Los proponentes sostienen que la iniciativa:

  • Hace a los legisladores más responsables hacia los votantes que a los grupos especiales de interés
  • Incrementa el interés ciudadano en los asuntos gubernamentales,
  • Reduce la alienación del votante,
  • Genera apoyo para breves constituciones estatales y estatutos de gobierno, y
  • Ejecuta una importante función cívica educativa
  • Numerosos argumentos en contra de la iniciativa han sido reunidos por sus oponentes, por ejemplo, que los legisladores hacen mejores leyes, que pobres proyectos de ley surgidos de las iniciativas crean problemas de implementación, que legislaciones de estas iniciativas pueden no ser coordinados con legislaciones vigentes, que la formulación de la propuesta puede confundir a los votantes, que la iniciativa sobresimplifica los temas, que algunas las minorías pueden ser afectadas adversamente por una exitosa campaña de las iniciativas y, que la inflexibilidad gubernamental se puede introducir, si una propuesta de la iniciativa no puede ser reformada por el cuerpo legislativo local o estatal.

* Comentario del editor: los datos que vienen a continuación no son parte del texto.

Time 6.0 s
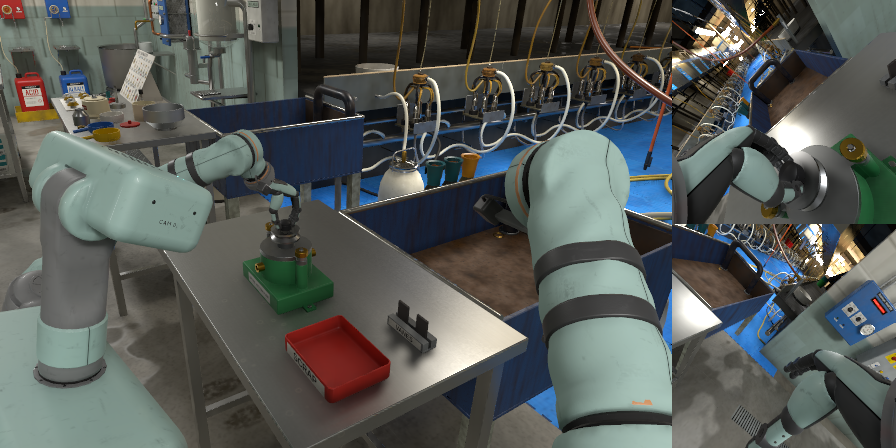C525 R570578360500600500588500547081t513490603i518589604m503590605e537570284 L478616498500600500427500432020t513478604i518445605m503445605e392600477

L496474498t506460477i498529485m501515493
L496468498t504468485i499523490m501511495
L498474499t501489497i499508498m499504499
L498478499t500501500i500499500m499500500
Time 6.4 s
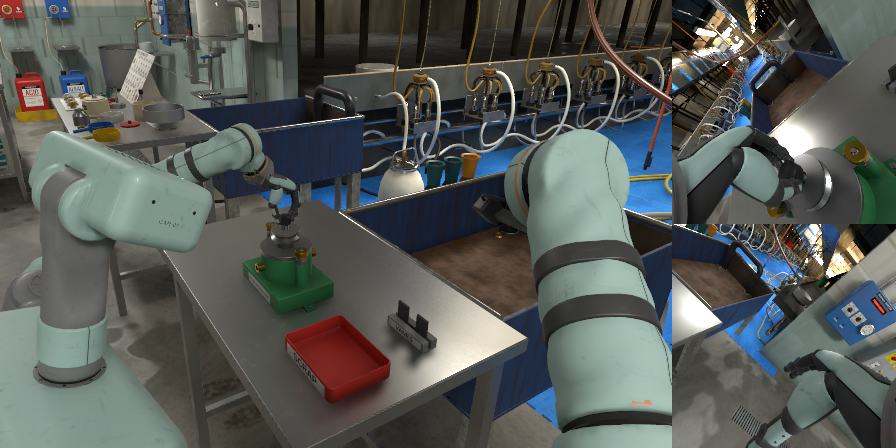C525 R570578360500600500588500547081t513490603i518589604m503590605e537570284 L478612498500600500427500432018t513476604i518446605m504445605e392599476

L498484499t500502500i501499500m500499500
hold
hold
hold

    El continuo uso exitoso de la iniciativa es evidencia de que los cuerpos legislativos no expresan siempre la voluntad popular. Aunque la iniciativa es una estrategia de mosaico para crear leyes, la legislación alcanzada por esta vía, en general no ha causado problemas de implementación. Los críticos, sin contar al electorado en general, han descriminado el exámen de los argumentos en pro y en contra de las propuestas de estas iniciativas, previo a llamar a como votar.

    En resúmen, la iniciativa directa refuerza el sistema de gobierno porque tiene el beneficio de un proceso legislativo, incluyendo audiencias públicas, revisiones, estudio y recomendaciones de un comité. Si el cuerpo legislativo no aprueba la propuesta, los votantes han sacado ventajas en su capacidad de tomar decisiones por medio de información generada durante el proceso legislativo. La iniciativa indirecta es un anexo útil para el proceso convencional de creación de leyes y puede ser un contrabalance efectivo cunado existe cuerpo legislativo no representativo, además no socava al gobierno que mantiene el veto ejecutivo. Una ventaja mayor dela iniciativa es el hecho de que pone al descubierto las operaciones de los grupos de interés, las cuales disimulan con sus actividades de cabildeo (lobby) en las legislaturas locales (estatales).

    El apoyo a la iniciativa directa no sugiere que deba ser empleada con tanta frecuencia. Debería de ser una reserva de poder, una arma de último recurso y la necesidad relativa de su uso depende del grado de responsabilidad, representatividad y expresividad de los cuerpos legislativos.